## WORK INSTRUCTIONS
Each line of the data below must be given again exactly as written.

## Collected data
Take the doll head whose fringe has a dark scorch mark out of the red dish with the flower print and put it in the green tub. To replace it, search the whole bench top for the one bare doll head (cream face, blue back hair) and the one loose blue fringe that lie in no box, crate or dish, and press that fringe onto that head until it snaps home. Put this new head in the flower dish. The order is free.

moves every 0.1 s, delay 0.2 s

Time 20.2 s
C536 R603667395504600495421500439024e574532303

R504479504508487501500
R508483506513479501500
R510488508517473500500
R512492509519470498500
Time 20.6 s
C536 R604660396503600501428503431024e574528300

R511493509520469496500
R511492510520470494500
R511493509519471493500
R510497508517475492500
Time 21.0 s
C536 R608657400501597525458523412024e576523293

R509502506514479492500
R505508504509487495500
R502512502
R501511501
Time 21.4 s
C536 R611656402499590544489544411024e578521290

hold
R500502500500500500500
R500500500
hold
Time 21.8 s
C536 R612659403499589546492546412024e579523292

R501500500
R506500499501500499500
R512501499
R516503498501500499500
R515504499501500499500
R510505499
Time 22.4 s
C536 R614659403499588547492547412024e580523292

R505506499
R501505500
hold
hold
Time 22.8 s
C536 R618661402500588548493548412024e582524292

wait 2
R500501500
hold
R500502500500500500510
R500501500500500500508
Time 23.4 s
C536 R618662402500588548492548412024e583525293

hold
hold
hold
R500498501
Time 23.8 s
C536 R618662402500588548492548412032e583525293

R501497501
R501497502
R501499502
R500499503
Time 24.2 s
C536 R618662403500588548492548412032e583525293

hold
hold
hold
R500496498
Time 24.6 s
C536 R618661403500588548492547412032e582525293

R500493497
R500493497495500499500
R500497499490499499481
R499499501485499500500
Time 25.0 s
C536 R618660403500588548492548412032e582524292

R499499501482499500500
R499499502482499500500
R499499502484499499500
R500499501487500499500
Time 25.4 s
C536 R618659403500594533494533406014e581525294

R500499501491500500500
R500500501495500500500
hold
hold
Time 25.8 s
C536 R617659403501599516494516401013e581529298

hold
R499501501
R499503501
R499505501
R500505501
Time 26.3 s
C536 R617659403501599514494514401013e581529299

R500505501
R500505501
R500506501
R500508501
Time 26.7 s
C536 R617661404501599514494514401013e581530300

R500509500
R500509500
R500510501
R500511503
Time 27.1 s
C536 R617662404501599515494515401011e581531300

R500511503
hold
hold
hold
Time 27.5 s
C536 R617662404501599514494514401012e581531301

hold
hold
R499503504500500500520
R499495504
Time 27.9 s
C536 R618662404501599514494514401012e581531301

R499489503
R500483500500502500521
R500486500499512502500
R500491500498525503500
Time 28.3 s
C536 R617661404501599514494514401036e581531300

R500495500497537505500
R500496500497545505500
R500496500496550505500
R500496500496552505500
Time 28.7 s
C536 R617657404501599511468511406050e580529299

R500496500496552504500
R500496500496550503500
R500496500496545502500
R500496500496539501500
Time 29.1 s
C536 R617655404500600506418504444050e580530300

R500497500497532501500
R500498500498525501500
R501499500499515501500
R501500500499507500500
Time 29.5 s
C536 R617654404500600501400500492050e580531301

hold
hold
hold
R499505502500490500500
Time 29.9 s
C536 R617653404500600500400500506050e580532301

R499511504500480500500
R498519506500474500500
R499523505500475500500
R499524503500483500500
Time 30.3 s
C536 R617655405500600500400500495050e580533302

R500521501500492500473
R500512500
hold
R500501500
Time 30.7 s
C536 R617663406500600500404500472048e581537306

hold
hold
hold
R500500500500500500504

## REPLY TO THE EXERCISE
Take the doll head whose fringe has a dark scorch mark out of the red dish with the flower print and put it in the green tub. To replace it, search the whole bench top for the one bare doll head (cream face, blue back hair) and the one loose blue fringe that lie in no box, crate or dish, and press that fringe onto that head until it snaps home. Put this new head in the flower dish. The order is free.

moves every 0.1 s, delay 0.2 s

Time 20.2 s
C536 R603667395504600495421500439024e574532303

R504479504508487501500
R508483506513479501500
R510488508517473500500
R512492509519470498500
Time 20.6 s
C536 R604660396503600501428503431024e574528300

R511493509520469496500
R511492510520470494500
R511493509519471493500
R510497508517475492500
Time 21.0 s
C536 R608657400501597525458523412024e576523293

R509502506514479492500
R505508504509487495500
R502512502
R501511501
Time 21.4 s
C536 R611656402499590544489544411024e578521290

hold
R500502500500500500500
R500500500
hold
Time 21.8 s
C536 R612659403499589546492546412024e579523292

R501500500
R506500499501500499500
R512501499
R516503498501500499500
R515504499501500499500
R510505499
Time 22.4 s
C536 R614659403499588547492547412024e580523292

R505506499
R501505500
hold
hold
Time 22.8 s
C536 R618661402500588548493548412024e582524292

wait 2
R500501500
hold
R500502500500500500510
R500501500500500500508
Time 23.4 s
C536 R618662402500588548492548412024e583525293

hold
hold
hold
R500498501
Time 23.8 s
C536 R618662402500588548492548412032e583525293

R501497501
R501497502
R501499502
R500499503
Time 24.2 s
C536 R618662403500588548492548412032e583525293

hold
hold
hold
R500496498
Time 24.6 s
C536 R618661403500588548492547412032e582525293

R500493497
R500493497495500499500
R500497499490499499481
R499499501485499500500
Time 25.0 s
C536 R618660403500588548492548412032e582524292

R499499501482499500500
R499499502482499500500
R499499502484499499500
R500499501487500499500
Time 25.4 s
C536 R618659403500594533494533406014e581525294

R500499501491500500500
R500500501495500500500
hold
hold
Time 25.8 s
C536 R617659403501599516494516401013e581529298

hold
R499501501
R499503501
R499505501
R500505501
Time 26.3 s
C536 R617659403501599514494514401013e581529299

R500505501
R500505501
R500506501
R500508501
Time 26.7 s
C536 R617661404501599514494514401013e581530300

R500509500
R500509500
R500510501
R500511503
Time 27.1 s
C536 R617662404501599515494515401011e581531300

R500511503
hold
hold
hold
Time 27.5 s
C536 R617662404501599514494514401012e581531301

hold
hold
R499503504500500500520
R499495504
Time 27.9 s
C536 R618662404501599514494514401012e581531301

R499489503
R500483500500502500521
R500486500499512502500
R500491500498525503500
Time 28.3 s
C536 R617661404501599514494514401036e581531300

R500495500497537505500
R500496500497545505500
R500496500496550505500
R500496500496552505500
Time 28.7 s
C536 R617657404501599511468511406050e580529299

R500496500496552504500
R500496500496550503500
R500496500496545502500
R500496500496539501500
Time 29.1 s
C536 R617655404500600506418504444050e580530300

R500497500497532501500
R500498500498525501500
R501499500499515501500
R501500500499507500500
Time 29.5 s
C536 R617654404500600501400500492050e580531301

hold
hold
hold
R499505502500490500500
Time 29.9 s
C536 R617653404500600500400500506050e580532301

R499511504500480500500
R498519506500474500500
R499523505500475500500
R499524503500483500500
Time 30.3 s
C536 R617655405500600500400500495050e580533302

R500521501500492500473
R500512500
hold
R500501500
Time 30.7 s
C536 R617663406500600500404500472048e581537306

hold
hold
hold
R500500500500500500504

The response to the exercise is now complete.